Now that Spring is here, we can enjoy longer days, more sunshine, flowers, fresh air, birds chirping and all things beautiful that will stimulate our senses. This will be the perfect time to head outdoors and soak up vitamin D (sunlight) which is necessary for brain health, bones, and muscles. Natural sunlight and fresh air can also provide mental and emotional benefits. Getting outside provides opportunities for seniors to socialize with new people and participate in many outdoor activities which boost their overall health.
When choosing an activity to do with your loved one, focus on hobbies and interests that they used to enjoy when they were younger. Ask them what is something they have always wanted to try or something that they miss doing? Here are a few suggestions they might find fun and rewarding:
Gardening has been linked to reducing high blood pressure and alleviating stress. Additionally, being out in the sunlight while creating a beautiful space to relax will bring peace and a reduction in anxiety which can also reduce symptoms of depression. Gardening is considered moderate physical activity and you can burn approximately 200 calories per hour which will help reduce risk of heart disease. In addition to being a great form of physical exercise, gardening can increase mobility and strength. Studies have also found that garden can reduce the risk of dementia by engaging in functions such as dexterity, problem-solving, endurance, and sensory awareness.
Fishing is a meditative activity that forces you to relax and slow down by being in nature and enjoying your surroundings. Fishing is a great excuse to get outside and be alone or get together with friends. By going fishing your heart and lungs are all getting a good workout. Even if someone has mobility issues or uses a wheelchair you can still cast a rod from a dock, pier, or other easily accessible location. Fishing on a nice day can help increase Vitamin D in your body which helps regulate the amount of calcium which keeps your bones and teeth healthy. It also boosts your immune system and fights depression.
Swimming is a great way for seniors to incorporate some physical activity into their routine that seems more like relaxing than a workout. It is especially great for seniors as it is considered a low-impact, non-weight-bearing exercise. There is no pressure on the knees, back, hips or other joints. In fact, the water supports your body which relieves regular strain on your joints. If your loved one is not into swimming just floating will provide relaxation and stress relief.
Picnic outdoors is another flexible activity that you can plan at a park, in your own backyard, or on the surrounding grounds of a care facility. Picnics can help alleviate boredom and isolation. At the park, seniors can watch children play at the playground, observe animals running around with their owners or just simply people-watching. Bird watching at a park is also known to stimulate the mind as well as the body.
Attend community events during spring and summer as those months offer opportunities for seniors to get out and be part of the crowd.
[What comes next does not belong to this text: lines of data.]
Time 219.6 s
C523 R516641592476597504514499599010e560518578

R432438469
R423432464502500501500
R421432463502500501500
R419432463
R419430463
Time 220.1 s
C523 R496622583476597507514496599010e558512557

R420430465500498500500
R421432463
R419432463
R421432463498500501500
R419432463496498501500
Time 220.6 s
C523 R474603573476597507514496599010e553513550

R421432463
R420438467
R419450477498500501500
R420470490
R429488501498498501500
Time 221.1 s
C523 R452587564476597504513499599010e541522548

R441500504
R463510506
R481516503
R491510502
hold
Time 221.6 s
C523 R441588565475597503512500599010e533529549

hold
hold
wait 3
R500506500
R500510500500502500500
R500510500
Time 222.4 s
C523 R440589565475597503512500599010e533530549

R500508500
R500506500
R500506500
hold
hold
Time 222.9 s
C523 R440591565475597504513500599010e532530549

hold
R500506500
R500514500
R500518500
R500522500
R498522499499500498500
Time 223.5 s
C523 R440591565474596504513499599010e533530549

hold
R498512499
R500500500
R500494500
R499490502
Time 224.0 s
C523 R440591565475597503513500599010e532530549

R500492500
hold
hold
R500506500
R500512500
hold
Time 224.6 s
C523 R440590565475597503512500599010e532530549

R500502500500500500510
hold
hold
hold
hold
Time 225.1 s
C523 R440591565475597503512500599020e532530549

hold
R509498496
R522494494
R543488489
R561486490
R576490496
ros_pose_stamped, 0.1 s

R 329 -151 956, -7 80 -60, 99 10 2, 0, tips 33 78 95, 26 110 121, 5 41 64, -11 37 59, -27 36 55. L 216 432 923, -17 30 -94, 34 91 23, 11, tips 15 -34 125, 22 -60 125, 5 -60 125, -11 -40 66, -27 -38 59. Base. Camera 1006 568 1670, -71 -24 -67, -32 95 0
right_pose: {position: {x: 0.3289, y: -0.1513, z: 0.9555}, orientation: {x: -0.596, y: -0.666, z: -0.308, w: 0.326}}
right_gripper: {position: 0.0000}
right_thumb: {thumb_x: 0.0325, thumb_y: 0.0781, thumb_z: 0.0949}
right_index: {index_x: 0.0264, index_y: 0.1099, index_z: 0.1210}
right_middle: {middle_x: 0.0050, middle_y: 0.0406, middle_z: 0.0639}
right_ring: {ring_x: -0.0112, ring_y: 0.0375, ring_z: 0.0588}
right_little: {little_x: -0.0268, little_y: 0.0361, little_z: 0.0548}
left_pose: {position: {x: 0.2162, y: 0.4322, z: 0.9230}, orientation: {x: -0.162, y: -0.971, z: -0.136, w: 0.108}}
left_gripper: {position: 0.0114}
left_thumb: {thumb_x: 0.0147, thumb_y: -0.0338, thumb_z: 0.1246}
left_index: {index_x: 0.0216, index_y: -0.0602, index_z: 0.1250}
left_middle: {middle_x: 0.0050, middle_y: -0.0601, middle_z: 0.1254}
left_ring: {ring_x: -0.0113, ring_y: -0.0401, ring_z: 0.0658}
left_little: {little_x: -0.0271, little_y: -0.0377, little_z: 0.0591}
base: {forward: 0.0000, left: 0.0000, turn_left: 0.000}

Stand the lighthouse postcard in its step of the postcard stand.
Healthy relationships are necessary at every age, but the importance of socialization for seniors cannot be overemphasized. Consistent social interactions help keep people mentally, physically, and emotionally fit. Many communities offer outdoor musical performances, art shows, car shows, flea markets and more. Look for the events section of the local newspaper to find happenings that fit your loved one’s interests and abilities.
Photography is known to improve memory power which is a healthy benefit for your mind and your body. Mindfulness, or being in the moment, is an effective way to fight stress. Photography is known as a form of art and many forms of art promote mindfulness. Another reason photography is particularly beneficial to seniors is it keeps the brain sharp. Being that photography is a high-cognitive activity it enhances memory in older adults which keeps the brain stimulated. With cell phones having great camera capabilities these days there is not a need for a special camera as you already have a camera with you. Studies have shown that even just looking through old photographs in can spark memories in seniors that have dementia.
Attending a sporting event- Attending a grandchild’s baseball or soccer game or a professional baseball game can be an action-packed way for your loved one to connect with outdoors and family.